ポルシェの2026年第1四半期の世界販売台数は15%減少し、前年同期の7万1470台から6万991台となった。この減少は、ラインナップの構造的な変更や市場環境の変化を踏まえ、すでに予想されていた動きだ。

背景には、2025年10月に生産を終了した内燃機関搭載の718モデルの影響が大きい。また、昨年にフル電動のマカンが順調に立ち上がったことによる高い比較ベースも響いた。さらに、米国では電気自動車やハイブリッド車に対する税制優遇の適用条件が厳格化され、特に輸入車への影響が加わっている。

全体としては減少したものの、モデルごとの需要にはばらつきが見られる。象徴的な911は22%増の1万3889台を記録し、カイエンは1万9183台でブランドの最販売モデルの地位を維持した。これは、ポルシェの現在の戦略において中心的な役割を果たす高利益率車両の強さが続いていることを示している。

地域別の動向は、より広い市場の変化を反映している。北米は1万8344台で最大の販売地域となったが、販売台数は11%減少した。中国では、厳しい市場環境と競争の激化を背景に、減少幅は21%とより大きかった。ポルシェは同地域では量より価値を優先し、積極的な販売拡大よりも価格戦略を堅持している。

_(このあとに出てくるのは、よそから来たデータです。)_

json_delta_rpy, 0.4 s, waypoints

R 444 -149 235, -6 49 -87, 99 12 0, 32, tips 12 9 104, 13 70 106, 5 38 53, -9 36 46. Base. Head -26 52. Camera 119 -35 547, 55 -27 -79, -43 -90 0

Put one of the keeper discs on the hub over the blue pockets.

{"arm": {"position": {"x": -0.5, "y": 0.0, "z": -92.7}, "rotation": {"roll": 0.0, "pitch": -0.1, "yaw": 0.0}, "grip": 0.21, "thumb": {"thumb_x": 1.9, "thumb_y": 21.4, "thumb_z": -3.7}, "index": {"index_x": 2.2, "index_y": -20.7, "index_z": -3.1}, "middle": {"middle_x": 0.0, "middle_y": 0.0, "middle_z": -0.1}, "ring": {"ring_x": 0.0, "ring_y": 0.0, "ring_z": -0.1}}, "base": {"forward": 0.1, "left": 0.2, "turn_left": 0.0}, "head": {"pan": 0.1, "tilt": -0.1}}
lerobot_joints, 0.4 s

マカンのラインナップは、現在進行中の移行を象徴している。販売された1万8209台のうち、8079台がフル電動バージョンだった。一方、内燃機関モデルは欧州連合外で販売が続き、2026年夏まで生産が予定されている。同時に、パナメーラは中国市場向けの更新モデル投入前の一時的な空白により、42%の急減となった。

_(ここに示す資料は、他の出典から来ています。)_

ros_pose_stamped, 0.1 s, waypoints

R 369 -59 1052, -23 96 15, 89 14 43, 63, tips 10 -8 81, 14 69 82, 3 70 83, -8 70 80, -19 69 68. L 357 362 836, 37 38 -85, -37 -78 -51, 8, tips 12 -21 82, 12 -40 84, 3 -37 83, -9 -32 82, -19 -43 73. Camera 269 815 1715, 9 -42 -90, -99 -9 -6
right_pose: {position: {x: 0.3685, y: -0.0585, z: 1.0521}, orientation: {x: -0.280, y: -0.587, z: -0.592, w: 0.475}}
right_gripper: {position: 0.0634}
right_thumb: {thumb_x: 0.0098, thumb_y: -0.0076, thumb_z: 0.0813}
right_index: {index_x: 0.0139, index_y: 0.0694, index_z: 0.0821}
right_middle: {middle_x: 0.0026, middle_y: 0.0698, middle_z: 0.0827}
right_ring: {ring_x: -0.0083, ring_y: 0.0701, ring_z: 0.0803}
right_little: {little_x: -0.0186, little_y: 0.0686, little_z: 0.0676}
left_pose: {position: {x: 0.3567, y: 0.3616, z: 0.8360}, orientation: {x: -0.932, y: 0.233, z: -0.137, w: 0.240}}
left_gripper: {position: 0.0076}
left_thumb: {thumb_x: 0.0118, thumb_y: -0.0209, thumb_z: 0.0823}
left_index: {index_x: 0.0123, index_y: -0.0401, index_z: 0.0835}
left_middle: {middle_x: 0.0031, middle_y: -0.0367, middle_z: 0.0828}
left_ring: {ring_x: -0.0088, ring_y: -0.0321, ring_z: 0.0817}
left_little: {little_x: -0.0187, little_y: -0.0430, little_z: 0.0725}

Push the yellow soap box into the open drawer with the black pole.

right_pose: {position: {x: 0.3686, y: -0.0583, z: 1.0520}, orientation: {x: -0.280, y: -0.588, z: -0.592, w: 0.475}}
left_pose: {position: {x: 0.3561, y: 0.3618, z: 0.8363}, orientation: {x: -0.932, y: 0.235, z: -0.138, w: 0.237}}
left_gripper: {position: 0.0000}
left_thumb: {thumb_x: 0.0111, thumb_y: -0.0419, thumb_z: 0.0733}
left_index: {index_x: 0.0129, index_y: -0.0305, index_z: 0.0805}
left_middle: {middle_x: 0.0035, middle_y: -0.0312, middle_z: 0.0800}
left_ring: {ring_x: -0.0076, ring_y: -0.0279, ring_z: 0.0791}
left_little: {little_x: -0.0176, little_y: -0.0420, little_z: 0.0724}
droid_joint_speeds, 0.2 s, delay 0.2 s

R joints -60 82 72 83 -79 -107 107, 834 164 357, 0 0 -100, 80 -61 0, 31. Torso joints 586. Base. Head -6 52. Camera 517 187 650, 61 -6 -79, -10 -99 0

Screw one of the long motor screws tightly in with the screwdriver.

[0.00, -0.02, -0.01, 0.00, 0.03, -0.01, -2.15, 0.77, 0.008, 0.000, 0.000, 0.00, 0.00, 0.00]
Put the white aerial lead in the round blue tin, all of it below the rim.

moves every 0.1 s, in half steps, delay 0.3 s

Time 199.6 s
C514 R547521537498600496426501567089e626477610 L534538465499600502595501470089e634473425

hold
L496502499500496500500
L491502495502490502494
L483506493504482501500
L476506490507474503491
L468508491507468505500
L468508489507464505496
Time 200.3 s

これらの数字は、より大きな変革を映し出している。ポルシェは電動化戦略を推進しており、新型マカンは完全電動化され、カイエン電動版はすでに発表され、2026年夏からの顧客納入が予定されている。同時に、同社は市場の動向に対応してタイミングを調整し、電動と従来型の両駆動システムをサポートする柔軟な生産体制を維持している。

今後の見通しとして、ポルシェは2026年の計画に製品供給の限界を織り込んでいる。焦点は、供給と需要のバランスを慎重に取りつつ、高付加価値製品の組み合わせを維持することにあり、同社はこれを「量より価値」戦略と位置づけている。